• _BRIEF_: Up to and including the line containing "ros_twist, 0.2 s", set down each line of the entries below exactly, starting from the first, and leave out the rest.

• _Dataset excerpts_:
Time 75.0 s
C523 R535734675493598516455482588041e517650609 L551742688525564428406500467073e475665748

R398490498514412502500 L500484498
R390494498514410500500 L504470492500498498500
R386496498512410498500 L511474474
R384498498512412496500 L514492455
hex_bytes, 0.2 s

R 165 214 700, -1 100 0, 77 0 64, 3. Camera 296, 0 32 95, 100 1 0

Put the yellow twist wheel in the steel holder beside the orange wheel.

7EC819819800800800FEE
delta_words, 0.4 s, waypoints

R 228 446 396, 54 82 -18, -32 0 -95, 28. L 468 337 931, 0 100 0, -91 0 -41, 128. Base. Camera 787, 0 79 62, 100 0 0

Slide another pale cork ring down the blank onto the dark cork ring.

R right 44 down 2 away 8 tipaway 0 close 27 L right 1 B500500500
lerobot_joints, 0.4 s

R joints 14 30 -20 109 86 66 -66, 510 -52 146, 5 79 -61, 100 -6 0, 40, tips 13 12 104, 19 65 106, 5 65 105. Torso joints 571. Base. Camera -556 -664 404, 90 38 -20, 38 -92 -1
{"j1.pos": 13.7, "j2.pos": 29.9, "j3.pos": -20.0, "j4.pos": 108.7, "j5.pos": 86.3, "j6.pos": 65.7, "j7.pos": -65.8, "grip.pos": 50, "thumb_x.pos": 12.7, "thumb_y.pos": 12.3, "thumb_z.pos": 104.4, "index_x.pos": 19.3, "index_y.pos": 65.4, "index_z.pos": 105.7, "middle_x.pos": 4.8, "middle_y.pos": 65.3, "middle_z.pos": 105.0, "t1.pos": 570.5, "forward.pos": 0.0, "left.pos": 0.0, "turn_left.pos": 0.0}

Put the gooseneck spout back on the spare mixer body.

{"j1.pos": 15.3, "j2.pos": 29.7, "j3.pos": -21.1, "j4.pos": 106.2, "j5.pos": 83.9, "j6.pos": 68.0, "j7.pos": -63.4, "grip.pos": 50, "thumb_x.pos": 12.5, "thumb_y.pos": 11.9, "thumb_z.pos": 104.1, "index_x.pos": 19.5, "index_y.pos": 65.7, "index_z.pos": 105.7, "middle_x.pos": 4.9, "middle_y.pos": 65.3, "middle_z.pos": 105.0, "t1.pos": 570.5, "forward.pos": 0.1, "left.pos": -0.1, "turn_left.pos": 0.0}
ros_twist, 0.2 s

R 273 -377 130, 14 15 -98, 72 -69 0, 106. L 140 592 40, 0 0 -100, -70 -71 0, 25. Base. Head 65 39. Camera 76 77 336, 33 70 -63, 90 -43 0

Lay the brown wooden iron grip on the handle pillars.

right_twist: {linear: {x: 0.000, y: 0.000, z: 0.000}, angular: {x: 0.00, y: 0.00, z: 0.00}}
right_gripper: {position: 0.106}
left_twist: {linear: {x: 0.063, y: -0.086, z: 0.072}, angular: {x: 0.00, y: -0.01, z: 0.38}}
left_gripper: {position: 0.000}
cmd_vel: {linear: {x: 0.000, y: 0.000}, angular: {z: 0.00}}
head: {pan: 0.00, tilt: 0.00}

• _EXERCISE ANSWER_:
Time 75.0 s
C523 R535734675493598516455482588041e517650609 L551742688525564428406500467073e475665748

R398490498514412502500 L500484498
R390494498514410500500 L504470492500498498500
R386496498512410498500 L511474474
R384498498512412496500 L514492455
hex_bytes, 0.2 s

R 165 214 700, -1 100 0, 77 0 64, 3. Camera 296, 0 32 95, 100 1 0

Put the yellow twist wheel in the steel holder beside the orange wheel.

7EC819819800800800FEE
delta_words, 0.4 s, waypoints

R 228 446 396, 54 82 -18, -32 0 -95, 28. L 468 337 931, 0 100 0, -91 0 -41, 128. Base. Camera 787, 0 79 62, 100 0 0

Slide another pale cork ring down the blank onto the dark cork ring.

R right 44 down 2 away 8 tipaway 0 close 27 L right 1 B500500500
lerobot_joints, 0.4 s

R joints 14 30 -20 109 86 66 -66, 510 -52 146, 5 79 -61, 100 -6 0, 40, tips 13 12 104, 19 65 106, 5 65 105. Torso joints 571. Base. Camera -556 -664 404, 90 38 -20, 38 -92 -1
{"j1.pos": 13.7, "j2.pos": 29.9, "j3.pos": -20.0, "j4.pos": 108.7, "j5.pos": 86.3, "j6.pos": 65.7, "j7.pos": -65.8, "grip.pos": 50, "thumb_x.pos": 12.7, "thumb_y.pos": 12.3, "thumb_z.pos": 104.4, "index_x.pos": 19.3, "index_y.pos": 65.4, "index_z.pos": 105.7, "middle_x.pos": 4.8, "middle_y.pos": 65.3, "middle_z.pos": 105.0, "t1.pos": 570.5, "forward.pos": 0.0, "left.pos": 0.0, "turn_left.pos": 0.0}

Put the gooseneck spout back on the spare mixer body.

{"j1.pos": 15.3, "j2.pos": 29.7, "j3.pos": -21.1, "j4.pos": 106.2, "j5.pos": 83.9, "j6.pos": 68.0, "j7.pos": -63.4, "grip.pos": 50, "thumb_x.pos": 12.5, "thumb_y.pos": 11.9, "thumb_z.pos": 104.1, "index_x.pos": 19.5, "index_y.pos": 65.7, "index_z.pos": 105.7, "middle_x.pos": 4.9, "middle_y.pos": 65.3, "middle_z.pos": 105.0, "t1.pos": 570.5, "forward.pos": 0.1, "left.pos": -0.1, "turn_left.pos": 0.0}
ros_twist, 0.2 s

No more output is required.